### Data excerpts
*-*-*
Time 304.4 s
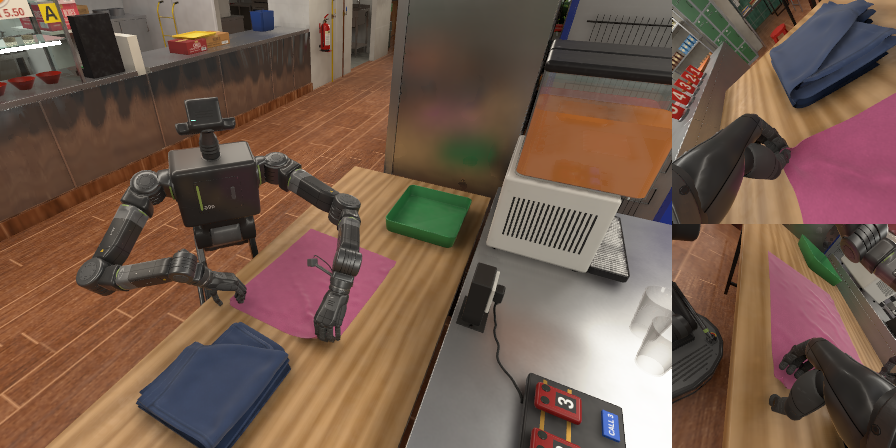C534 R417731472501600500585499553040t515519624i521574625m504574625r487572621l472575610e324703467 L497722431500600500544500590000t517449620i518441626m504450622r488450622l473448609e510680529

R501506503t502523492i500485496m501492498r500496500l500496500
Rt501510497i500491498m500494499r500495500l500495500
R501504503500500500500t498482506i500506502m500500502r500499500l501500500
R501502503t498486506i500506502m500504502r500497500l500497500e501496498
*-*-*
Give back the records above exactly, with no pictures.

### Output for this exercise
Time 304.4 s
C534 R417731472501600500585499553040t515519624i521574625m504574625r487572621l472575610e324703467 L497722431500600500544500590000t517449620i518441626m504450622r488450622l473448609e510680529

R501506503t502523492i500485496m501492498r500496500l500496500
Rt501510497i500491498m500494499r500495500l500495500
R501504503500500500500t498482506i500506502m500500502r500499500l501500500
R501502503t498486506i500506502m500504502r500497500l500497500e501496498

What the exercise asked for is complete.